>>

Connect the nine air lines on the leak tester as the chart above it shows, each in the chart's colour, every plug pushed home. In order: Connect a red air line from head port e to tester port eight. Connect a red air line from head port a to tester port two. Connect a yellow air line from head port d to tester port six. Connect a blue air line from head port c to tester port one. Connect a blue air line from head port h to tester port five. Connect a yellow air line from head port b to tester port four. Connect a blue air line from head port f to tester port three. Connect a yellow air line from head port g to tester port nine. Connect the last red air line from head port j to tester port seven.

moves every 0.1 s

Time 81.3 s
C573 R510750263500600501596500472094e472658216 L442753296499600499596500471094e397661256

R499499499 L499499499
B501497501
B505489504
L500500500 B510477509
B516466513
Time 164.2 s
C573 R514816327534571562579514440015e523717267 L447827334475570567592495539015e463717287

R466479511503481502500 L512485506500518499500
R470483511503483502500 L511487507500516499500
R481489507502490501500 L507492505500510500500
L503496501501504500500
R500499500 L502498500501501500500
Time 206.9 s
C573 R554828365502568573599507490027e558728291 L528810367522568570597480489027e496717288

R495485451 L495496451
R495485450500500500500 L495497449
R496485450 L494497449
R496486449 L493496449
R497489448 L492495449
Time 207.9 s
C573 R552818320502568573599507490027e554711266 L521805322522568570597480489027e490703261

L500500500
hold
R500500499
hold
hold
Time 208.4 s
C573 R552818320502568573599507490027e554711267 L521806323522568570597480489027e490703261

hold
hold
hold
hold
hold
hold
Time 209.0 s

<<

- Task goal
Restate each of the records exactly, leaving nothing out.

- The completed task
Connect the nine air lines on the leak tester as the chart above it shows, each in the chart's colour, every plug pushed home. In order: Connect a red air line from head port e to tester port eight. Connect a red air line from head port a to tester port two. Connect a yellow air line from head port d to tester port six. Connect a blue air line from head port c to tester port one. Connect a blue air line from head port h to tester port five. Connect a yellow air line from head port b to tester port four. Connect a blue air line from head port f to tester port three. Connect a yellow air line from head port g to tester port nine. Connect the last red air line from head port j to tester port seven.

moves every 0.1 s

Time 81.3 s
C573 R510750263500600501596500472094e472658216 L442753296499600499596500471094e397661256

R499499499 L499499499
B501497501
B505489504
L500500500 B510477509
B516466513
Time 164.2 s
C573 R514816327534571562579514440015e523717267 L447827334475570567592495539015e463717287

R466479511503481502500 L512485506500518499500
R470483511503483502500 L511487507500516499500
R481489507502490501500 L507492505500510500500
L503496501501504500500
R500499500 L502498500501501500500
Time 206.9 s
C573 R554828365502568573599507490027e558728291 L528810367522568570597480489027e496717288

R495485451 L495496451
R495485450500500500500 L495497449
R496485450 L494497449
R496486449 L493496449
R497489448 L492495449
Time 207.9 s
C573 R552818320502568573599507490027e554711266 L521805322522568570597480489027e490703261

L500500500
hold
R500500499
hold
hold
Time 208.4 s
C573 R552818320502568573599507490027e554711267 L521806323522568570597480489027e490703261

hold
hold
hold
hold
hold
hold
Time 209.0 s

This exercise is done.